If everything else about two jobs is equal, by all means, take the one offering more pay. But don’t forget all the other factors that play into choosing a job. For me, time with my patients is huge; I don’t want someone else carrying out the treatment, I want to get to know my patient and provide top-notch care on my own. I believe that most of the high-pay jobs you find also tend to be high-volume. What on Earth can you effectively do with a patient in 15 minutes? …30 seems like a rush-job to me as well. While the instinct seems to be to flock to more money, I believe the majority of these clinics are a pipeline to burnout after providing awful patient care to hundreds (thousands?) of people.
The whole purpose of our jobs in healthcare is to help people, to make them feel less pain as they complete the tasks of their day, and to help them move better. As a profession, we should wholly reject high-volume rehab-factories. These clinics provide inferior care to patients, wear-out young clinicians, and are a poor representation of the abilities of therapists. If you or your friends are seeing multiple patients every hour, look around your area and see what other opportunities might be available.

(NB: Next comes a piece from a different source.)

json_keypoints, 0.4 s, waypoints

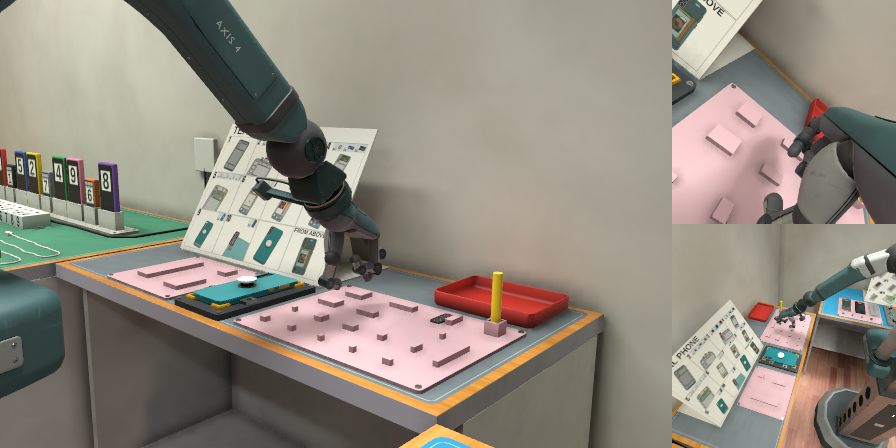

Take your time choosing the right job for you. When coming out of school with seemingly insurmountable debt, it seems that getting the highest paying job ASAP is the greatest priority, but getting that job and then burning out quickly does nothing to pay off your debt. The slow road is not sexy, but if you choose good professional situations where high-value patient care is a priority, you will gradually gain experience over time. Those high-value experiences will eventually lead you to higher paying jobs, financial freedom, and most importantly personal satisfaction. By all means, take the job that pays you best, but it must also maintain excellent patient care and provide you the tools to be happy and successful at work.